Ascensão como ausência

Ascensão como ausência:

Viver o sentido da comunidade.

 Reflexão: Mc 16,15-20 – Tempo Pascal– Ano B (20-05-2012)

  DISPOSIÇÃO 1. – “A celebração da Ascensão convida-nos a voltar os olhos para o mundo em que vivemos. É nela que se constrói, paciente e humildemente, no amor, o corpo cuja cabeça é Cristo. Porque o Senhor não abandonou os Seus. Pelo contrário, está tanto mais presente no meio dos Seus quanto já não sujeito às limitações da condição humana, que restringia a Sua acção no tempo e no espaço. Seguros desta nova presença, os discípulos não têm nada a temer no mundo para onde o Ressuscitado os envia”[1].

DISPOSIÇÃO 2. – “Eles não podiam mais ver!” …aconteceu-me (e sempre acontece…) no último funeral… inicia-se a cerimónia com a urna/caixão fechado, na capela mortuária, e depois junto da sepultura, já no cemitério, – entretanto, o «padre» afasta-se, às vezes retira-se, outras tantas, arrasta-se com uma brevidade lenta – … cumpre-se a «última» despedida: abre-se, novamente, a Urna/Caixão pela última vez… um rosto, muitas histórias num olhar que não mais olha, mas é rosto olhado por todos, um olhar sem reflexo e aí – nesse «» heideggeriano -, do tempo e espaço, em ruptura absoluta, a nossa história grita e chora…, reduz-se a um Silencio dos pequenos gestos e das mudas palavras. O mistério da ascensão é o mistério da ausência[2].

 DISPOSIÇÃO 3. – Ausência dói, como dói a ausência de todos os mortos, de todos os nossos amigos, de todos os nossos modelos…Essa dor pertence à condição humana. A porta está fechada. Mas abre-se outra porta. A memória do futuro inicia-se sem pressa… “porque a Ascensão de Cristo (…) é a nossa esperança”[3]. Daí que “toda a pedagogia da fé cristã deve passar, pois, pelo abandono do egocentrismo religioso, que converte Deus num mero aliado dos próprios desejo e interesse. Particularmente, a catequese deveria também insistir na essencial dimensão histórica da nossa fé, porque na história é possível o encontro com o Deus que se fez história”[4].
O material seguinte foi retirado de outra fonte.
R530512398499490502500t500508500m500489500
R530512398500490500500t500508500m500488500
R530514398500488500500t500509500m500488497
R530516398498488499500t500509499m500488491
Por: Pedro José, Gafanha da Nazaré/Encarnação, 19-05-2012.

Caracteres (esp.incl.): 2146.


[1] FONTE: In Missal Quotidiano, Paulus Editora, 2010, p. 805.

[2] JB Libânio, “Um Outro Olhar”, Volume IV, p. 43.

[3] FONTE: Oração de Colecta, Solenidade Ascensão do Senhor.

[4] MORANO, Carlos Domínguez, Crer depois de Freud, Edições Loyola, São Paulo, Brasil, 2003, p. 130.